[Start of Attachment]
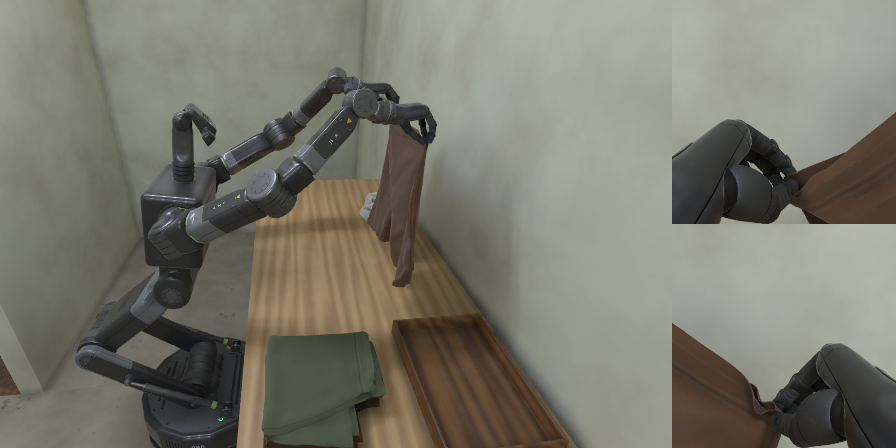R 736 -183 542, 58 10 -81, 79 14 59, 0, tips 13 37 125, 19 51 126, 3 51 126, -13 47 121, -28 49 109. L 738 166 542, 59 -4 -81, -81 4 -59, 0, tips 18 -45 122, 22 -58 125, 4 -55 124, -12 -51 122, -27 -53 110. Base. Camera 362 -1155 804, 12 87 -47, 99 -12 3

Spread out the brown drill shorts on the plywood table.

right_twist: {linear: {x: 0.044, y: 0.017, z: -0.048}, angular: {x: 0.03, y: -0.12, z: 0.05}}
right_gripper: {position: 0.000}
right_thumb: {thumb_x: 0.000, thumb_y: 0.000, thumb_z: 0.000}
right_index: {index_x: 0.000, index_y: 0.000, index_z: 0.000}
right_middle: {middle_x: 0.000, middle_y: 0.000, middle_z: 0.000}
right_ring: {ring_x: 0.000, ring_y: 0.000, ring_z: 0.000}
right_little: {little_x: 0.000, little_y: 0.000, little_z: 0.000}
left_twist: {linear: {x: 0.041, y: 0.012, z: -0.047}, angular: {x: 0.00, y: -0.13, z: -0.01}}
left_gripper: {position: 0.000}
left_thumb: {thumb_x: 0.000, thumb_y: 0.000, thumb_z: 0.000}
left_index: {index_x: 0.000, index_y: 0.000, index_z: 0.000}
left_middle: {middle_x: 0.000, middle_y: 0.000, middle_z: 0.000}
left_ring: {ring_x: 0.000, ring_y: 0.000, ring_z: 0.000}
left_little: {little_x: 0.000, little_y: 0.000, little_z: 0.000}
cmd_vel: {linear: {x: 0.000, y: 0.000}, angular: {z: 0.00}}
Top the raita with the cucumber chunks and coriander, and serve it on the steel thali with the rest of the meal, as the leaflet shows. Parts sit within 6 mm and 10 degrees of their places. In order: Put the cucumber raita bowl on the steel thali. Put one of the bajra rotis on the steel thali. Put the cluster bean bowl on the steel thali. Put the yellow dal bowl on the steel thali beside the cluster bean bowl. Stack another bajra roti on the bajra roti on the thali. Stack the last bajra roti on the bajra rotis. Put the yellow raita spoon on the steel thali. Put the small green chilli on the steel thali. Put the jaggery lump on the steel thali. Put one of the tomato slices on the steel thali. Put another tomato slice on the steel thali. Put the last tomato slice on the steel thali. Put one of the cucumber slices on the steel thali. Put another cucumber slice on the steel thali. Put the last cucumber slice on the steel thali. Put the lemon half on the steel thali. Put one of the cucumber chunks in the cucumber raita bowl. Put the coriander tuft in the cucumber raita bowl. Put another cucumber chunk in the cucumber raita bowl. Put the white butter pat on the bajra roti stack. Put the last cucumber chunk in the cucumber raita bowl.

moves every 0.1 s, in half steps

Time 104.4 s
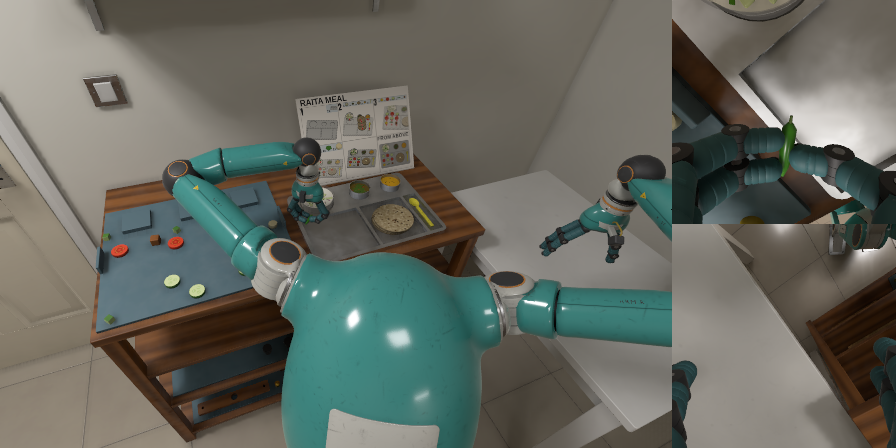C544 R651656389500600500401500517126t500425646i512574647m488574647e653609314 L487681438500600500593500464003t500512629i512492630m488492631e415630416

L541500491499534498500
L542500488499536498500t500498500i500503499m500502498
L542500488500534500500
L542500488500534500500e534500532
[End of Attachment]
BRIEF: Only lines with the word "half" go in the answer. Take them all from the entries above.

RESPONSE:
Top the raita with the cucumber chunks and coriander, and serve it on the steel thali with the rest of the meal, as the leaflet shows. Parts sit within 6 mm and 10 degrees of their places. In order: Put the cucumber raita bowl on the steel thali. Put one of the bajra rotis on the steel thali. Put the cluster bean bowl on the steel thali. Put the yellow dal bowl on the steel thali beside the cluster bean bowl. Stack another bajra roti on the bajra roti on the thali. Stack the last bajra roti on the bajra rotis. Put the yellow raita spoon on the steel thali. Put the small green chilli on the steel thali. Put the jaggery lump on the steel thali. Put one of the tomato slices on the steel thali. Put another tomato slice on the steel thali. Put the last tomato slice on the steel thali. Put one of the cucumber slices on the steel thali. Put another cucumber slice on the steel thali. Put the last cucumber slice on the steel thali. Put the lemon half on the steel thali. Put one of the cucumber chunks in the cucumber raita bowl. Put the coriander tuft in the cucumber raita bowl. Put another cucumber chunk in the cucumber raita bowl. Put the white butter pat on the bajra roti stack. Put the last cucumber chunk in the cucumber raita bowl.
moves every 0.1 s, in half steps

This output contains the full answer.